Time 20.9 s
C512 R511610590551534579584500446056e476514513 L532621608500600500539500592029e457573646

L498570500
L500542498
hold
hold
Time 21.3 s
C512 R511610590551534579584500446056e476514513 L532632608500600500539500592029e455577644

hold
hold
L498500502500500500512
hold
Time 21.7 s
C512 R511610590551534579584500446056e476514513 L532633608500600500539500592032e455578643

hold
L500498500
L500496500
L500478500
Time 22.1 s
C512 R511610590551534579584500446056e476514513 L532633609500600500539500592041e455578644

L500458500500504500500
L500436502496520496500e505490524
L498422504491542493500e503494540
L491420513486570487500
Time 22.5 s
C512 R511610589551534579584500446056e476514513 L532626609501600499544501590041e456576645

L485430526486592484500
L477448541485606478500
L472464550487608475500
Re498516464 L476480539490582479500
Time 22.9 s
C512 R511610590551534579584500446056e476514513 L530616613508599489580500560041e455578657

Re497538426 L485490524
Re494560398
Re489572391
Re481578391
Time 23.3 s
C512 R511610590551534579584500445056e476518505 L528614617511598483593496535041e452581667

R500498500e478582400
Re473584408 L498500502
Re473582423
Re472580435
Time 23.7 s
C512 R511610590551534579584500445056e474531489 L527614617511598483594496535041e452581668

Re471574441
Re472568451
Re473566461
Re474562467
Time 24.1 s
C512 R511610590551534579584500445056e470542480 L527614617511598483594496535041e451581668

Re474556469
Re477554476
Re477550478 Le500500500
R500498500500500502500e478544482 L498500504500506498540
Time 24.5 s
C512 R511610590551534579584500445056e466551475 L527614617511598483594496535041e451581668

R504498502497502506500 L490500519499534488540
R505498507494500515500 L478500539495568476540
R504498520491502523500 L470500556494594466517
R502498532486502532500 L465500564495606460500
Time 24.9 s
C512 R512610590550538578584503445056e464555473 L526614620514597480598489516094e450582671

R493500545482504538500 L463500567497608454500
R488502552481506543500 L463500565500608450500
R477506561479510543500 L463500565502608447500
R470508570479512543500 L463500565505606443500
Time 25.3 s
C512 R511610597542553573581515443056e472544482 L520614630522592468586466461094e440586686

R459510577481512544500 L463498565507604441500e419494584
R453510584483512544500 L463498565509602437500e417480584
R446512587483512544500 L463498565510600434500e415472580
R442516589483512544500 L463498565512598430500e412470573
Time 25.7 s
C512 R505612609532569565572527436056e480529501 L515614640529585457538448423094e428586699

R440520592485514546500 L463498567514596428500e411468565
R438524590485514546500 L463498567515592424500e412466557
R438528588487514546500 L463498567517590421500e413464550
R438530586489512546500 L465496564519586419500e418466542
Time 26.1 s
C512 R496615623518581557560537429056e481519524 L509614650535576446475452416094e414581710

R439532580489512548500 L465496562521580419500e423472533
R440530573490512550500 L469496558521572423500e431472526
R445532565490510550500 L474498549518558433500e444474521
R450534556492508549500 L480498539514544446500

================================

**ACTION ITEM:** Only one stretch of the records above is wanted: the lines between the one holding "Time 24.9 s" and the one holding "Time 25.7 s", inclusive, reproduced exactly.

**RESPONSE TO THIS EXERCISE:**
Time 24.9 s
C512 R512610590550538578584503445056e464555473 L526614620514597480598489516094e450582671

R493500545482504538500 L463500567497608454500
R488502552481506543500 L463500565500608450500
R477506561479510543500 L463500565502608447500
R470508570479512543500 L463500565505606443500
Time 25.3 s
C512 R511610597542553573581515443056e472544482 L520614630522592468586466461094e440586686

R459510577481512544500 L463498565507604441500e419494584
R453510584483512544500 L463498565509602437500e417480584
R446512587483512544500 L463498565510600434500e415472580
R442516589483512544500 L463498565512598430500e412470573
Time 25.7 s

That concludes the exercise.